Kitteridge told the Herald that the NZSIS was flummoxed to be told it was operating a valuable database without the legal authority to do so.
"We had been operating on the basis of the law as it stood for a long time which was a very broadly stated exemption to the Privacy Act. Previous Inspector Generals had come and gone with our access being known.
"It came as a great surprise [when] this suggestion that it might not be lawful came up in 2014.
"Up until we received legal advice from Crown Law, we believed the activity was lawful."
But it's not just the Customs' database. Gwyn issued another report this week which saw a string of recommendations to the NZSIS around how it gave people warnings - an important issue for an agency with no powers to arrest or detain.

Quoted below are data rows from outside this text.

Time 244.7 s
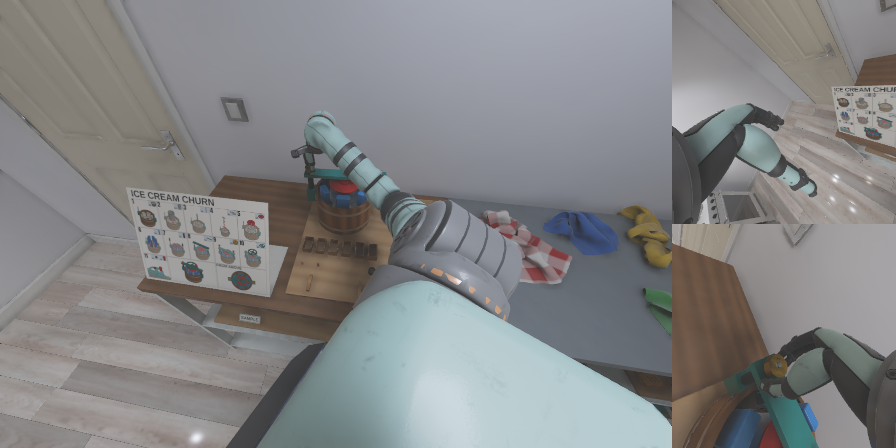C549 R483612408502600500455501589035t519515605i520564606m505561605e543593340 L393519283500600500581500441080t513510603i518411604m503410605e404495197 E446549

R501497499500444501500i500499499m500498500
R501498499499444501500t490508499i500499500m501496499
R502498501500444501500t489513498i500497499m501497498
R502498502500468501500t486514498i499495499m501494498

The NZSIS has told Gwyn it doesn't intend taking up some of its recommendations.
Kitteridge says it's not a case of operational needs overtaking the law and claims there is no issue in apparent differences of opinion with the Inspector General.
There is the story told of a former Inspector General who, when walking to Parliament to deliver a report on one of the intelligence agencies, found himself at the wrong end of The Terrace. Confused about where the Beehive might be, the Inspector General was gently pointed towards the other end of the road.
It's an unkind parable intended to characterise the doddery, sleepy oversight to which the intelligence agencies were said to have had been subject.
The kind of inquiry report issued by Gwyn were unheard of a decade ago. Twenty years ago, there wasn't even legislation guiding what the GCSB could do.
Kitteridge's damning 2013 report into the GCSB is a master class of diplomacy. No single sentence would give a reader pause but the entirety of the report is shocking as an illustration of systemic breakdown.
Gwyn seems to have eschewed diplomatic niceties for the benefit of plain-speaking. It is not common to have oversight watchdogs speaking so bluntly.
And when Gwyn does speak so, the agencies' minister Andrew Little has reminded Kitteridge that she is obliged to listen.
He also mentions the " incomplete, inaccurate and misleading information" released by the NZSIS through the Official Information Act (OIA) which hit Labour during an election campaign.
"As a consequence of these things, there was big change."
That change has meant there have been issues identified with how the agencies work.
The issue with the Customs database is now resolved - a new intelligence law this year has made use of it legal.
There have also been clear guidance documents released spelling out rules for the way our spies work - even on issues such as surveillance in a public place.
It may once have been the Wild West, but now - as Kitteridge likes to say - it's not Homeland.